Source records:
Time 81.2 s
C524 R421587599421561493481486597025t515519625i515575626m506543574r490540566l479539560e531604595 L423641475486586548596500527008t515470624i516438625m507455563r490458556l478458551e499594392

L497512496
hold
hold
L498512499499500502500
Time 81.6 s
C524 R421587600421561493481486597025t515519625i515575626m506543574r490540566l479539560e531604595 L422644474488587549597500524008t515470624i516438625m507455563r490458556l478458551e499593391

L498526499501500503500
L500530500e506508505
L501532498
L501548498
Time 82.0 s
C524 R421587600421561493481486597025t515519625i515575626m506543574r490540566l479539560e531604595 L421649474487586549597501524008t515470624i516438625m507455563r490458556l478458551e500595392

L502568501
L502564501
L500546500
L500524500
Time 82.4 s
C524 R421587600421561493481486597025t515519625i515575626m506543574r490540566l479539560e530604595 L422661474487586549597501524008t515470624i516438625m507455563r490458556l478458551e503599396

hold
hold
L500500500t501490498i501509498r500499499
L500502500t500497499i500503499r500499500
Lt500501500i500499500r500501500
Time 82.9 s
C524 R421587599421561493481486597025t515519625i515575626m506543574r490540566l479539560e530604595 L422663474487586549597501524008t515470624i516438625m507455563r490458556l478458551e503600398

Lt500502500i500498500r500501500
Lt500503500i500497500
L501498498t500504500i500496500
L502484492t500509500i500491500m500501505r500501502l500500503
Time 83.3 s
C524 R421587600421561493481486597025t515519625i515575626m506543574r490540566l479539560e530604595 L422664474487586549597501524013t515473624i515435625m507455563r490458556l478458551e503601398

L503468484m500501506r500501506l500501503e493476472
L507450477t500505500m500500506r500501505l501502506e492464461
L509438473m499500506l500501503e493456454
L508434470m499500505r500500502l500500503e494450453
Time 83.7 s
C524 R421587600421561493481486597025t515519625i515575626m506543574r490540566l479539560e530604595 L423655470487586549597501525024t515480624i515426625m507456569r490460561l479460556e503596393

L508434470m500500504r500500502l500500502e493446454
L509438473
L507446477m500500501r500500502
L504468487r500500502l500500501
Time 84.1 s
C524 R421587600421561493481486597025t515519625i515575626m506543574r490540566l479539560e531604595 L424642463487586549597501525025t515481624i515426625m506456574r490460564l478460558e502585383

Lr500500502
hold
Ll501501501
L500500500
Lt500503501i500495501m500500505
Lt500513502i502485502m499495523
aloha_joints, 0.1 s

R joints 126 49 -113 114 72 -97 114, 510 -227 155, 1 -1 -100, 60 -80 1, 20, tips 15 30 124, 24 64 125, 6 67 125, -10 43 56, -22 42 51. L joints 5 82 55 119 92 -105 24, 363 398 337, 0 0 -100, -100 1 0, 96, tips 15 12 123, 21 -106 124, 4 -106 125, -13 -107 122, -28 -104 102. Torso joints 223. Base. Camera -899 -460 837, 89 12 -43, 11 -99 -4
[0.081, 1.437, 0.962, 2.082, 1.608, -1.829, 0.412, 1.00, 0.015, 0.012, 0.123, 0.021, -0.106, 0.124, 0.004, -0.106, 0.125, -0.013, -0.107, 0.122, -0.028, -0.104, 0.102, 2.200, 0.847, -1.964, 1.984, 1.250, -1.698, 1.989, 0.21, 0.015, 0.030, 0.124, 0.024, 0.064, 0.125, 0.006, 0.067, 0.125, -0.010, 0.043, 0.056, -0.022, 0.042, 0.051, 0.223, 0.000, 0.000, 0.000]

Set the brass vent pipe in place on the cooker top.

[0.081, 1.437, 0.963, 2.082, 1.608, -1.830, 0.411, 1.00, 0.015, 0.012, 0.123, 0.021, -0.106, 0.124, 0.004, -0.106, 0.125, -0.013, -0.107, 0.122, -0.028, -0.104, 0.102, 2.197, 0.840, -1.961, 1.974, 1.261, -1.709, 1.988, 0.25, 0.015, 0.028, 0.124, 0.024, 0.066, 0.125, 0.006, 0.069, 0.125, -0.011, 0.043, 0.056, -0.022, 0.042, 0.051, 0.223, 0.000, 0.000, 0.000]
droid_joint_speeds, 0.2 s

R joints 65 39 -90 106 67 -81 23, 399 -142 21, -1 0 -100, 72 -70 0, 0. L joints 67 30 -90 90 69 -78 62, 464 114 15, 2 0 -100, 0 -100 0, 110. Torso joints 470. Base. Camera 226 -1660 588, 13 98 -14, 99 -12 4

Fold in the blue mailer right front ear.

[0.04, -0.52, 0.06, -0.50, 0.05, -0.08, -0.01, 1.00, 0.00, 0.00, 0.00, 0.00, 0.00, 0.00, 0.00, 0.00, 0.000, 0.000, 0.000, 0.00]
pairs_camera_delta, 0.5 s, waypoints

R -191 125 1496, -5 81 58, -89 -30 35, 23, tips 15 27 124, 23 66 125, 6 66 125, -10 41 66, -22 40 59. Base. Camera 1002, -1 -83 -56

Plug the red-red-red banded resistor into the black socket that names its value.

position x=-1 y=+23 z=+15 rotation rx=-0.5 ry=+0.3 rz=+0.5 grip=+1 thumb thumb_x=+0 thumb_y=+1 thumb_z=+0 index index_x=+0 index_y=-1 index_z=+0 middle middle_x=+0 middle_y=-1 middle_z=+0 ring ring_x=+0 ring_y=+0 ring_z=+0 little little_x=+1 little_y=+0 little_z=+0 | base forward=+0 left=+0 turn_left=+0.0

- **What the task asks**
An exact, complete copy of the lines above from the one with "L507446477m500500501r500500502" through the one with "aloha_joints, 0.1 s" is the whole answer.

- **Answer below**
L507446477m500500501r500500502
L504468487r500500502l500500501
Time 84.1 s
C524 R421587600421561493481486597025t515519625i515575626m506543574r490540566l479539560e531604595 L424642463487586549597501525025t515481624i515426625m506456574r490460564l478460558e502585383

Lr500500502
hold
Ll501501501
L500500500
Lt500503501i500495501m500500505
Lt500513502i502485502m499495523
aloha_joints, 0.1 s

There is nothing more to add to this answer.